After black-clad antifa members violently attacked conservative protesters in Berkeley on Sunday, the city’s mayor asked the University of California at Berkeley to cancel a conservative student group’s plan to host alt-right provocateur Milo Yiannopoulos in September.
The university says it isn’t backing down.
“We have neither the legal right or desire to interfere with or cancel their invitations based on the perspectives and beliefs of the speakers,” said university spokesman Dan Mogulof.
Mayor Jesse Arreguin said bringing Yiannopoulos to campus for “Berkeley Free Speech Week,” which is hosted by a conservative campus newspaper called the Berkeley Patriot, could create the potential for violent protesters “to create mayhem.”
“I don’t want Berkeley being used as a punching bag,” Arreguin told the San Francisco Chronicle.

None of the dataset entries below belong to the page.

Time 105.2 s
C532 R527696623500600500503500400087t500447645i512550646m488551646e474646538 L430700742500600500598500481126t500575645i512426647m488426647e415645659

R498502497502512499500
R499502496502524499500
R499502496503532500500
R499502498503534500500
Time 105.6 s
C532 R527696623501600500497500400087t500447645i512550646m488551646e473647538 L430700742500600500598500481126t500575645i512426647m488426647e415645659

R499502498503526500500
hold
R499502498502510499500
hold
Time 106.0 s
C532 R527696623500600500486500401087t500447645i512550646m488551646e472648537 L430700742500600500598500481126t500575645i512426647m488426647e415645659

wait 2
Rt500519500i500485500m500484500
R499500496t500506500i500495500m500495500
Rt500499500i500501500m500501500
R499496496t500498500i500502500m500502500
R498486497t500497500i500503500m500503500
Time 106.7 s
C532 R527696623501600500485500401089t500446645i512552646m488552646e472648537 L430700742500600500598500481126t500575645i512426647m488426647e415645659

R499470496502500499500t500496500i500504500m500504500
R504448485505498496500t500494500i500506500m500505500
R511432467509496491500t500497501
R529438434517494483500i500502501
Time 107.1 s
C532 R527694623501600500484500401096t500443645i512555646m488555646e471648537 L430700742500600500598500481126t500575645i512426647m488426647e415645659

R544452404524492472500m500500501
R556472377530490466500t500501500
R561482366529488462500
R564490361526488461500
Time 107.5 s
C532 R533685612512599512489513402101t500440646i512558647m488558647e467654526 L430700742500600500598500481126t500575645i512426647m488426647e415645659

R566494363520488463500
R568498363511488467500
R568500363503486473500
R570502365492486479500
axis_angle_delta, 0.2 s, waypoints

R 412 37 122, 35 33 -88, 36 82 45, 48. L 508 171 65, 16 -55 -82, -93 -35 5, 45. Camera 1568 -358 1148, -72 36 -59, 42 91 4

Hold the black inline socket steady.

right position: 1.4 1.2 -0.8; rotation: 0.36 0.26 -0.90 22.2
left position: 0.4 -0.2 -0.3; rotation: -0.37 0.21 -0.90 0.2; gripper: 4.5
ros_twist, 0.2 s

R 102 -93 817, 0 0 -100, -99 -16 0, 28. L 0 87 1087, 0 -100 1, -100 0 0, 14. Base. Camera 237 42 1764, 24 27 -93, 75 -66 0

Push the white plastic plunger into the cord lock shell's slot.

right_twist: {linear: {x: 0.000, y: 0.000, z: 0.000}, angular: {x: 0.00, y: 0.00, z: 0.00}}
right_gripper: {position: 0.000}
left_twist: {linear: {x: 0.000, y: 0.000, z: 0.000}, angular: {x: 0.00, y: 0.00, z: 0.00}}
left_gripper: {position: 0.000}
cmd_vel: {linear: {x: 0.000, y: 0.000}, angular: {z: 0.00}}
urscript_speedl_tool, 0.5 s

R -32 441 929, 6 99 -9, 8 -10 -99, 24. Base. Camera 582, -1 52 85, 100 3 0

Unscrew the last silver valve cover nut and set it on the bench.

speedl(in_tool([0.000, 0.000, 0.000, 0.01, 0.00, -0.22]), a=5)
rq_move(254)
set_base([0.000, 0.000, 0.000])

The Berkeley Patriot also invited former White House chief strategist Stephen K. Bannon and conservative provocateur Ann Coulter to speak during the week, scheduled for Sept. 24-27. Mogulof said the university is not able to confirm the speakers until administrators receive a finalized list from the student group this week.
The university, where the Free Speech Movement began in the 1960s, again became a focal point in national debate about free speech on college campuses in February, when violent protests forced university police to cancel a speech by Yiannopoulos, whom critics call a hatemonger.
In February, police estimated that 150 violent agitators — who were wearing masks and clad in black — smashed windows, set fires and hurled rocks at police, costing $100,000 in damage to the school. The protesters reportedly interrupted much larger peaceful demonstrations.
Following the unrest, President Trump raised the prospect of cutting federal funds to the school, which is a public university.
“If U.C. Berkeley does not allow free speech and practices violence on innocent people with a different point of view — NO FEDERAL FUNDS?” Trump tweeted.
In April, demonstrators again converged on Berkeley to protest a speech by Coulter, which ultimately didn’t happen after a back-and-forth between Coulter and university officials worried they hadn’t been given enough notice to work out security and logistics.
Chancellor Carol Christ promised in a letter to students, faculty and staff last week that this year the university will “invest the necessary resources” to make speeches by Yiannopoulos and conservative columnist Ben Shapiro safe — for both the speakers and the community.
“If you choose to protest, do so peacefully,” Christ wrote. “That is your right, and we will defend it with vigor. We will not tolerate violence, and we will hold anyone accountable who engages in it.”
Arreguin told the Chronicle he “obviously” believes in freedom of speech but that “there is a line between freedom of speech and then posing a risk to public safety.”
“That is where we have to really be very careful — that while protecting people’s free-speech rights, we are not putting our citizens in a potentially dangerous situation and costing the city hundreds of thousands of dollars fixing the windows of businesses,” he said.
Yiannopoulos said Aug. 18 on his website that he hopes the event brings “together liberals, conservatives, and whatever libertarians aren’t too busy mining bitcoin, to celebrate free speech.
“In the not too distant past, that is what every day at American universities was about,” Yiannopoulos said. “Now free speech is shunned, and in some cases violently shut down.”
Shapiro, whose appearance is sponsored by the Berkeley College Republicans, is scheduled to speak Sept. 14. In a Twitter thread on Monday, the editor in chief of the conservative website the DailyWire.com demanded that police “do their jobs and stop violence” if violence breaks out because of his speech.
“The alt-right is repulsive. Antifa is repulsive. We should all stand together against political violence. Join us, Berkeley,” Shapiro tweeted.